3.4 Mechanisms underlying the reduction of turbulent fluxes

The above analyses show that for most of the forcing agents, ΔR_in dominates the surface temperature response, while for BC, the surface energy redistribution also comes into play in modifying temperature response as a result of the significant reductions of turbulent fluxes. The next question is why turbulent fluxes decrease substantially in response to BC particles. According to the bulk parameterization of turbulent fluxes, the sensible heat flux is expressed as $Q_{\mathrm{SH}}=\mathit{\rho }{C}_p{C}_{H}U(T_{\mathrm{s}}-T_{\mathrm{a}}$) and latent heat flux as $Q_{\mathrm{LH}}=\mathit{\rho }{L}_v{C}_{E}U(q_{\mathrm{s}}-q_{\mathrm{a}}$). In these two equations, ρ is air density, C_p and L_v are air specific heat capacity and latent heat of vaporization, respectively; C_H and C_E are two exchange coefficients; U denotes surface wind speed; and (T_s−T_a) and (q_s−q_a) represent temperature gradient and humidity gradient between the surface and air, respectively.
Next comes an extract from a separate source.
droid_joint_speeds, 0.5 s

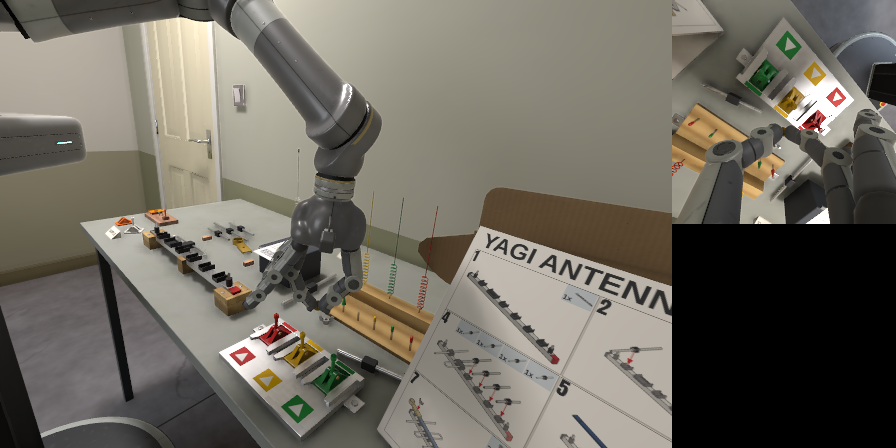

In the rapid adjustment stage, wind speed (U) and temperature gradient are the two possible causes for the changes of sensible heat, while wind speed and humidity gradient (q_s−q_a) are likely to drive the change of latent heat flux.

Table 4Domain-averaged T and contributions from each radiative component estimated from the linear regression model for the BC experiment (unit: K).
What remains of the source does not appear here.